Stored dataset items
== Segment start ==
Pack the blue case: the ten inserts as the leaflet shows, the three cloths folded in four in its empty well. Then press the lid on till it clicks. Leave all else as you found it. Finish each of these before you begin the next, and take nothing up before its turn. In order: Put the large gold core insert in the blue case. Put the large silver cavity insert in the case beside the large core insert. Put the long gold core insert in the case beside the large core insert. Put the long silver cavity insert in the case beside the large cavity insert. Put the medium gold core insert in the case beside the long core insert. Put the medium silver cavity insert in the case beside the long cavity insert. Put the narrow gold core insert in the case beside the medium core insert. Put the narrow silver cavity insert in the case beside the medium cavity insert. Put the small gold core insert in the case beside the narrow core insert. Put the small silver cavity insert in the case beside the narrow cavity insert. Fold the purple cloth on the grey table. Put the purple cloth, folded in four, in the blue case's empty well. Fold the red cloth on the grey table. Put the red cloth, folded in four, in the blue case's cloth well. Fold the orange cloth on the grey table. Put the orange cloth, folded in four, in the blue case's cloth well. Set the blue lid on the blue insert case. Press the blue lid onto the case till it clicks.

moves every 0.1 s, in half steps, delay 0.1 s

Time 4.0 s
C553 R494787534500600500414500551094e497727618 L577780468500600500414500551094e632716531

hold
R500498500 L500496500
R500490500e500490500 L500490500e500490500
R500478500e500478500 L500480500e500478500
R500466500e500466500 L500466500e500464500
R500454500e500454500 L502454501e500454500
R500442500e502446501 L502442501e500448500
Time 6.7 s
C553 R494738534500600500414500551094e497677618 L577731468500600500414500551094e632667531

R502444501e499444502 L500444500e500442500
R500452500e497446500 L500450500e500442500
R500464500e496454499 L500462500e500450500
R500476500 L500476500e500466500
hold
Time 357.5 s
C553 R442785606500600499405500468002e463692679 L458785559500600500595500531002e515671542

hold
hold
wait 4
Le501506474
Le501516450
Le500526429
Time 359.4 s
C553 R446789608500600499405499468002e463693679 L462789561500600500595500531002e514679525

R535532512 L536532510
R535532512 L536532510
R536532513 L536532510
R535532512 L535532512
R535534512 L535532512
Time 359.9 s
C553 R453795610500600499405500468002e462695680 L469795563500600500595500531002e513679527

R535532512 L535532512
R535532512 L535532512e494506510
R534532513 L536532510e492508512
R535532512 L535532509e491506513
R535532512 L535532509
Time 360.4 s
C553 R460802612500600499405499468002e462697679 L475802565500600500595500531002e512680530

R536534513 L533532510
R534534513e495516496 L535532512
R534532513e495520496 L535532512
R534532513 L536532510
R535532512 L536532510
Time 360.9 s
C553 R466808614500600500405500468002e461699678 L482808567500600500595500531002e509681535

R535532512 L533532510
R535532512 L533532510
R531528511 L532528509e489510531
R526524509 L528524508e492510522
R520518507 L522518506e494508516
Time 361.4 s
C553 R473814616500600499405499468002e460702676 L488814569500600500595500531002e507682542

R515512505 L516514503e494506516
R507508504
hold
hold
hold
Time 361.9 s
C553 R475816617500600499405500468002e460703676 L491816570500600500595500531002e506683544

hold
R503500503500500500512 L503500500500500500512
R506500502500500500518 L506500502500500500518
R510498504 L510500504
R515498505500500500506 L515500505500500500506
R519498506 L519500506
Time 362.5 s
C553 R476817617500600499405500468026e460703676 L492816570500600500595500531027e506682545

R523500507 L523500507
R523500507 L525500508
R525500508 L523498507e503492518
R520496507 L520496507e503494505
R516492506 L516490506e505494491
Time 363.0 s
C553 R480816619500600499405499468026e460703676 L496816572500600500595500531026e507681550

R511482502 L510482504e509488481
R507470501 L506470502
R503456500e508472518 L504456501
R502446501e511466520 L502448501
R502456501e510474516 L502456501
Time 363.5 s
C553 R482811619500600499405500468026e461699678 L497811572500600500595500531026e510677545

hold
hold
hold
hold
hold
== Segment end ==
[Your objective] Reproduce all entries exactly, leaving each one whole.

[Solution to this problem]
Pack the blue case: the ten inserts as the leaflet shows, the three cloths folded in four in its empty well. Then press the lid on till it clicks. Leave all else as you found it. Finish each of these before you begin the next, and take nothing up before its turn. In order: Put the large gold core insert in the blue case. Put the large silver cavity insert in the case beside the large core insert. Put the long gold core insert in the case beside the large core insert. Put the long silver cavity insert in the case beside the large cavity insert. Put the medium gold core insert in the case beside the long core insert. Put the medium silver cavity insert in the case beside the long cavity insert. Put the narrow gold core insert in the case beside the medium core insert. Put the narrow silver cavity insert in the case beside the medium cavity insert. Put the small gold core insert in the case beside the narrow core insert. Put the small silver cavity insert in the case beside the narrow cavity insert. Fold the purple cloth on the grey table. Put the purple cloth, folded in four, in the blue case's empty well. Fold the red cloth on the grey table. Put the red cloth, folded in four, in the blue case's cloth well. Fold the orange cloth on the grey table. Put the orange cloth, folded in four, in the blue case's cloth well. Set the blue lid on the blue insert case. Press the blue lid onto the case till it clicks.

moves every 0.1 s, in half steps, delay 0.1 s

Time 4.0 s
C553 R494787534500600500414500551094e497727618 L577780468500600500414500551094e632716531

hold
R500498500 L500496500
R500490500e500490500 L500490500e500490500
R500478500e500478500 L500480500e500478500
R500466500e500466500 L500466500e500464500
R500454500e500454500 L502454501e500454500
R500442500e502446501 L502442501e500448500
Time 6.7 s
C553 R494738534500600500414500551094e497677618 L577731468500600500414500551094e632667531

R502444501e499444502 L500444500e500442500
R500452500e497446500 L500450500e500442500
R500464500e496454499 L500462500e500450500
R500476500 L500476500e500466500
hold
Time 357.5 s
C553 R442785606500600499405500468002e463692679 L458785559500600500595500531002e515671542

hold
hold
wait 4
Le501506474
Le501516450
Le500526429
Time 359.4 s
C553 R446789608500600499405499468002e463693679 L462789561500600500595500531002e514679525

R535532512 L536532510
R535532512 L536532510
R536532513 L536532510
R535532512 L535532512
R535534512 L535532512
Time 359.9 s
C553 R453795610500600499405500468002e462695680 L469795563500600500595500531002e513679527

R535532512 L535532512
R535532512 L535532512e494506510
R534532513 L536532510e492508512
R535532512 L535532509e491506513
R535532512 L535532509
Time 360.4 s
C553 R460802612500600499405499468002e462697679 L475802565500600500595500531002e512680530

R536534513 L533532510
R534534513e495516496 L535532512
R534532513e495520496 L535532512
R534532513 L536532510
R535532512 L536532510
Time 360.9 s
C553 R466808614500600500405500468002e461699678 L482808567500600500595500531002e509681535

R535532512 L533532510
R535532512 L533532510
R531528511 L532528509e489510531
R526524509 L528524508e492510522
R520518507 L522518506e494508516
Time 361.4 s
C553 R473814616500600499405499468002e460702676 L488814569500600500595500531002e507682542

R515512505 L516514503e494506516
R507508504
hold
hold
hold
Time 361.9 s
C553 R475816617500600499405500468002e460703676 L491816570500600500595500531002e506683544

hold
R503500503500500500512 L503500500500500500512
R506500502500500500518 L506500502500500500518
R510498504 L510500504
R515498505500500500506 L515500505500500500506
R519498506 L519500506
Time 362.5 s
C553 R476817617500600499405500468026e460703676 L492816570500600500595500531027e506682545

R523500507 L523500507
R523500507 L525500508
R525500508 L523498507e503492518
R520496507 L520496507e503494505
R516492506 L516490506e505494491
Time 363.0 s
C553 R480816619500600499405499468026e460703676 L496816572500600500595500531026e507681550

R511482502 L510482504e509488481
R507470501 L506470502
R503456500e508472518 L504456501
R502446501e511466520 L502448501
R502456501e510474516 L502456501
Time 363.5 s
C553 R482811619500600499405500468026e461699678 L497811572500600500595500531026e510677545

hold
hold
hold
hold
hold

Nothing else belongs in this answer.